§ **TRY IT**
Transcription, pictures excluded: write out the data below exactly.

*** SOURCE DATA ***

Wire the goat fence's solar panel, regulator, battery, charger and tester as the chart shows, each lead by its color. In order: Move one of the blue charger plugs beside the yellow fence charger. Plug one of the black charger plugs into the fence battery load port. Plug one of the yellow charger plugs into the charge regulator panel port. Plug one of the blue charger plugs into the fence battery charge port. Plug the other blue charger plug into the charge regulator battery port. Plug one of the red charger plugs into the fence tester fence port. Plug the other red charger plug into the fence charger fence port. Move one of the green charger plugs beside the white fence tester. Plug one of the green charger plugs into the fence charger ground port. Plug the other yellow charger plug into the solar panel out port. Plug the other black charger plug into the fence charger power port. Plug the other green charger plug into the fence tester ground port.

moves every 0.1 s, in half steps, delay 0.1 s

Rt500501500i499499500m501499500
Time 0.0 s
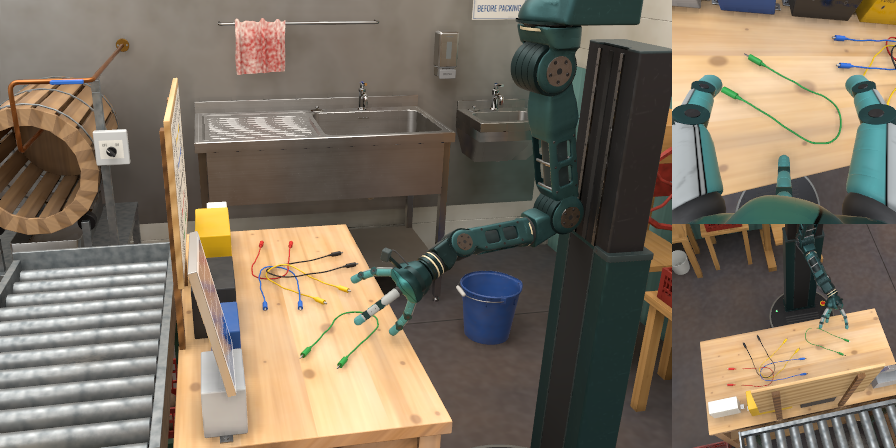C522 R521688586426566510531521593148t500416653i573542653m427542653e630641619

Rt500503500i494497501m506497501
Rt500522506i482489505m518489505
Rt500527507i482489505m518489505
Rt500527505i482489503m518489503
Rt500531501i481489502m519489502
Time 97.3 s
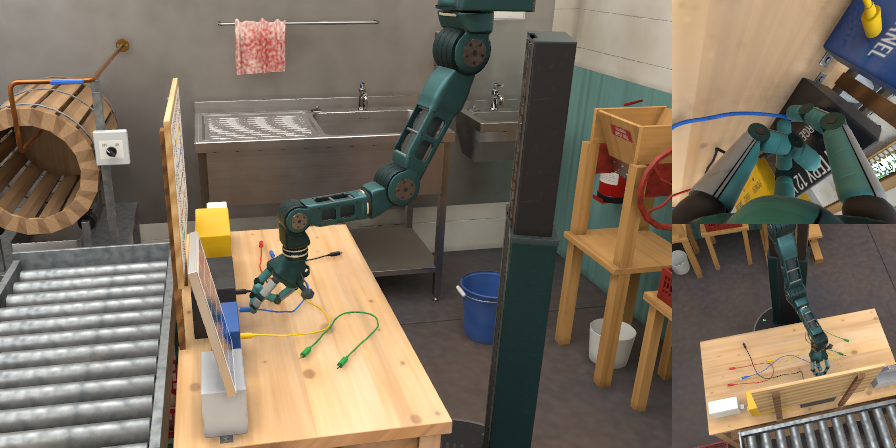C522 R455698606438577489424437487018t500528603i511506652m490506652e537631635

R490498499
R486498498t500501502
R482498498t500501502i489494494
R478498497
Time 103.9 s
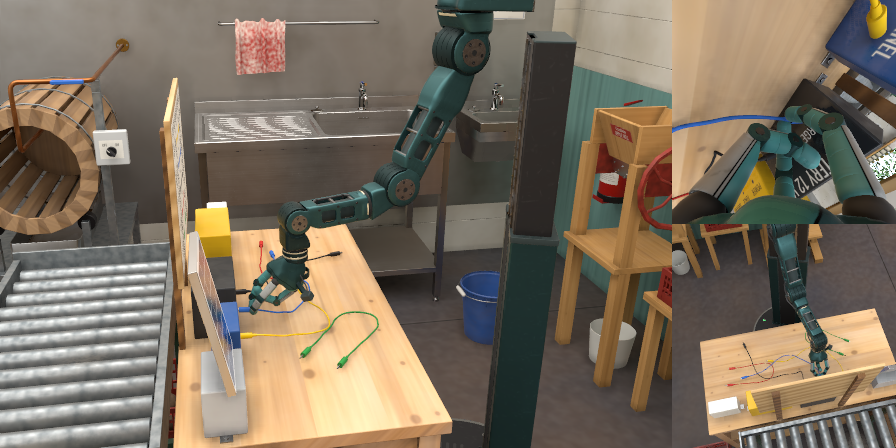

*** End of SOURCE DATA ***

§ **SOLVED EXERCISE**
Wire the goat fence's solar panel, regulator, battery, charger and tester as the chart shows, each lead by its color. In order: Move one of the blue charger plugs beside the yellow fence charger. Plug one of the black charger plugs into the fence battery load port. Plug one of the yellow charger plugs into the charge regulator panel port. Plug one of the blue charger plugs into the fence battery charge port. Plug the other blue charger plug into the charge regulator battery port. Plug one of the red charger plugs into the fence tester fence port. Plug the other red charger plug into the fence charger fence port. Move one of the green charger plugs beside the white fence tester. Plug one of the green charger plugs into the fence charger ground port. Plug the other yellow charger plug into the solar panel out port. Plug the other black charger plug into the fence charger power port. Plug the other green charger plug into the fence tester ground port.

moves every 0.1 s, in half steps, delay 0.1 s

Rt500501500i499499500m501499500
Time 0.0 s
C522 R521688586426566510531521593148t500416653i573542653m427542653e630641619

Rt500503500i494497501m506497501
Rt500522506i482489505m518489505
Rt500527507i482489505m518489505
Rt500527505i482489503m518489503
Rt500531501i481489502m519489502
Time 97.3 s
C522 R455698606438577489424437487018t500528603i511506652m490506652e537631635

R490498499
R486498498t500501502
R482498498t500501502i489494494
R478498497
Time 103.9 s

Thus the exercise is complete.